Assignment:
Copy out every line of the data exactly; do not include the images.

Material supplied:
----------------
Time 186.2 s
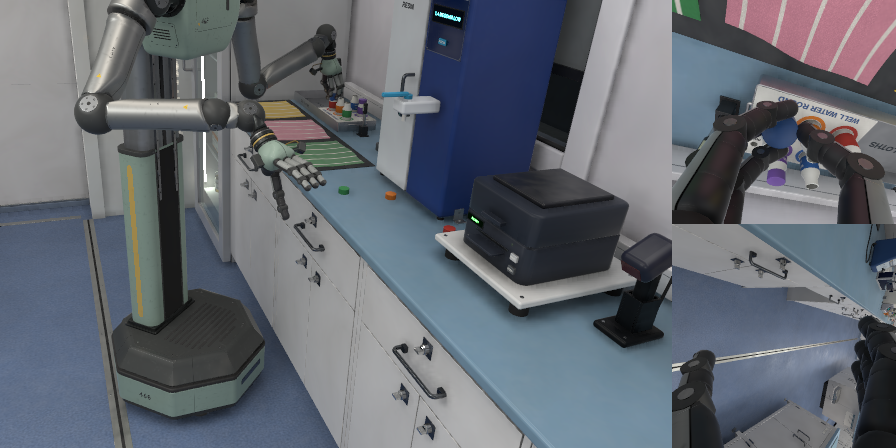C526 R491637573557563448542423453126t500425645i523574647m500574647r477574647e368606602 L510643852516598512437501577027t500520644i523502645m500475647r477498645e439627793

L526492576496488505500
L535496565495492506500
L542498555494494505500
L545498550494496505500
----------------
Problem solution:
Time 186.2 s
C526 R491637573557563448542423453126t500425645i523574647m500574647r477574647e368606602 L510643852516598512437501577027t500520644i523502645m500475647r477498645e439627793

L526492576496488505500
L535496565495492506500
L542498555494494505500
L545498550494496505500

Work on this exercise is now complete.